I knew it. I knew that he has an alcohol problem. He is an addict. But I don't blame him, if I wouldn't know how much of an ass you are, when you are drunk, I would have become an addict as well. I have heard so many stories, and I know how it feels to drink, getting numb, and all that stuff. It's...liberating, but yet so wrong.
"I-Is your wife..?" My voice trails off.
"No...No she's still alive, but...she doesn't want to see me anymore," Harry explains, pinning his eyes on me. "Have you lost someone in your life, that you really love?" He asks, and I feel the blood running through my system.
"Yes...yes. Since I have never met my real parents, I don't really worry about them, but recently our apartment burnt down, and my brother called the fire department...and it went all by so fast...and the only thing I know is...that I'm in a hospital now, and I don't know where he is, I don't know if he's still alive." I feel the hot tears running down my cheeks, ending up on the thin blanket.
"Where you living there alone?" Harry asks, surprisingly interested in my talk.
"No...we were living with our foster parents, I hate them. I know that I'm old enough to live on my own, but the problem is, that I'm not allowed to keep Casper, my brother, so he would have to stay with these assholes, and I couldn't let that happen. Not to him."

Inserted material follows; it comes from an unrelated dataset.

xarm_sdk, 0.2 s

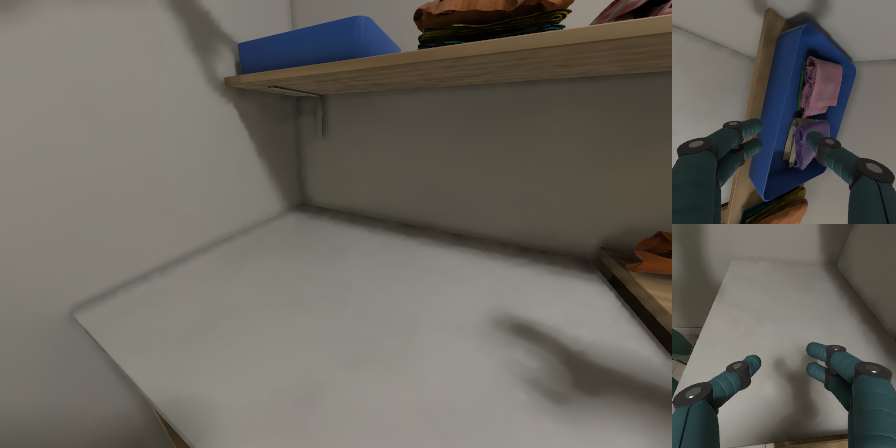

"Well, we got some fucked up lives, don't we?" He chuckles sympathetically, and even though I feel like crap, I somehow manage to giggle slightly.
"Yeah, we do. I thought it couldn't get any worse, and now here I am, in a hospital...with a disease I have actually never heard anything about."
"That's why I wanted to come here again," he suddenly says and I'm surprised by his statement.
"Why?" I ask, sitting up.
"Because I knew that you wouldn't be someone who would take herself too seriously. I have been to many other rooms before, and no one...really...no one was anything like you."
"Like what?"
"I don't know...just like you. I can't describe you, it's impossible to put you in words, but if I had to...'strong' would definitely be one of them." I blush at his words, thinking that he had just said that, because of his intoxication.
"Thanks," I mumble, but he doesn't hear it.
Seconds later his soft snores fill the room, and I know that he has fallen asleep.
"Goodnight Harry," I whisper, before I lay down again, falling asleep as well.